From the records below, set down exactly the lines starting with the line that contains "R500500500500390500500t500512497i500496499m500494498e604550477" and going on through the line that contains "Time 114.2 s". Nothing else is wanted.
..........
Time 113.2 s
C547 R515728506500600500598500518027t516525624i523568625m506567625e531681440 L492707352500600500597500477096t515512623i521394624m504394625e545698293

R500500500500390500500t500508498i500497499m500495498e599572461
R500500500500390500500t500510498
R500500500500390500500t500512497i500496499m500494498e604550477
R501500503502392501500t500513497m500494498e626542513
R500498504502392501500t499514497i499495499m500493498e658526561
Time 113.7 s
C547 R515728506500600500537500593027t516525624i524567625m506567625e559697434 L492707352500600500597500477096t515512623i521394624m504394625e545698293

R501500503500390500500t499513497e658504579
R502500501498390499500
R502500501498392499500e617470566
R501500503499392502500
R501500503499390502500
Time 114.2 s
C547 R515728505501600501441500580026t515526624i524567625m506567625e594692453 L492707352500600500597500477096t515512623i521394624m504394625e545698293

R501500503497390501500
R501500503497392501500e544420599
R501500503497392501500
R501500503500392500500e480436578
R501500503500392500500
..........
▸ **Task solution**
R500500500500390500500t500512497i500496499m500494498e604550477
R501500503502392501500t500513497m500494498e626542513
R500498504502392501500t499514497i499495499m500493498e658526561
Time 113.7 s
C547 R515728506500600500537500593027t516525624i524567625m506567625e559697434 L492707352500600500597500477096t515512623i521394624m504394625e545698293

R501500503500390500500t499513497e658504579
R502500501498390499500
R502500501498392499500e617470566
R501500503499392502500
R501500503499390502500
Time 114.2 s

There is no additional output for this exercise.